Kararda, ‘Avrupa Adalet Divanı, AB-ABD Veri Koruma Kalkanı tarafından sağlanan korumanın yeterliliğine ilişkin kararı iptal ediyor.” ifadesi kullanılmıştı. Mahkeme kararında ‘’Mahkeme, kişisel verilerin üçüncü ülkelerde kurulan işletmelere aktarılmasına yönelik AB Komisyonu standart sözleşme hükümlerinin ise geçerli olduğunu’’ belirtmişti.
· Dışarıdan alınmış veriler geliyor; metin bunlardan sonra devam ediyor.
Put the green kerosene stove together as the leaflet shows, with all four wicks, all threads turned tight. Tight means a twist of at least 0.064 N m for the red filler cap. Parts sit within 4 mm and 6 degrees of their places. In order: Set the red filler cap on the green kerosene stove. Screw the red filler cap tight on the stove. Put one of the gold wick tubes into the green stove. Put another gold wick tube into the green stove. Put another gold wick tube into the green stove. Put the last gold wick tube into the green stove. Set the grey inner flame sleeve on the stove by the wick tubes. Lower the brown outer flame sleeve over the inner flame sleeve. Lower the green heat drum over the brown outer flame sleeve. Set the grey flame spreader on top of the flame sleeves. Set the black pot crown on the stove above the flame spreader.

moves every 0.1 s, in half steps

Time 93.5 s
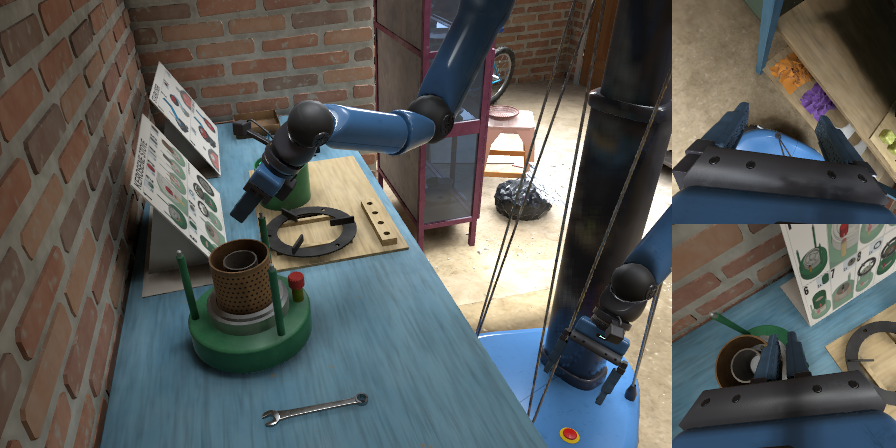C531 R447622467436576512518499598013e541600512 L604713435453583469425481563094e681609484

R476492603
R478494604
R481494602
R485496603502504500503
Ancak, 3 Eylül 2025’te Avrupa Birliği Genel Mahkemesi, uzun süredir devam eden transatlantik veri savaşlarının yeni perdesini kapatan önemli bir karar verdi. Fransız milletvekili Philippe Latombe’nin, Avrupa Komisyonu’nun ABD’ye yönelik yeni veri aktarım kararını iptal ettirme talebi reddedildi. Böylece Avrupa ile Amerika arasında yıllardır süren hukuki ve siyasi çekişmede şimdilik Amerika’nın attığı adımlar yeterli bulundu.
Bitmeyen Veri Krizi
Avrupa ile ABD arasındaki veri aktarımı meselesi, internetin küresel ekonomide vazgeçilmez hale gelmesiyle birlikte daha da kritikleşti. Avrupa Birliği, vatandaşlarının bilgilerinin ABD’ye gidince yeterli koruma altında olmadığını savundu. Çünkü Amerikan istihbarat kurumlarının, mahkeme kararı olmadan toplu veri topladığı biliniyordu.
2000’de yürürlüğe giren Safe Harbour, 2016’da yerini alan Privacy Shield derken, her iki anlaşma da Avrupa mahkemeleri tarafından iptal edildi. 2015’teki Schrems I ve 2020’deki Schrems II kararları, Amerika’nın gözetim uygulamalarının Avrupa’nın temel hak anlayışıyla bağdaşmadığını ilan etti. Bu iptaller hem teknoloji şirketlerini hem de diplomatik ilişkileri zora soktu.
Washington’un Hamleleri
Bu krizleri aşmak isteyen Washington, 2022’de önemli bir kararname yayınladı. İstihbarat kurumlarının kişisel verileri nasıl işlediğine dair yeni sınırlar getirildi. Ardından Adalet Bakanlığı bünyesinde “Veri Koruma Denetim Mahkemesi” kuruldu. Bu mahkeme, Avrupalıların şikâyetlerini inceleyerek ABD’de yargısal bir denetim mekanizması oluşturdu.
Avrupa Komisyonu, bu adımları güvence olarak kabul etti ve 2023 yılında yeni bir veri aktarım çerçevesi yürürlüğe girdi. Bu durum, Avrupa’nın kendi katı veri koruma standartlarından ödün verip vermediği tartışmasını da beraberinde getirdi.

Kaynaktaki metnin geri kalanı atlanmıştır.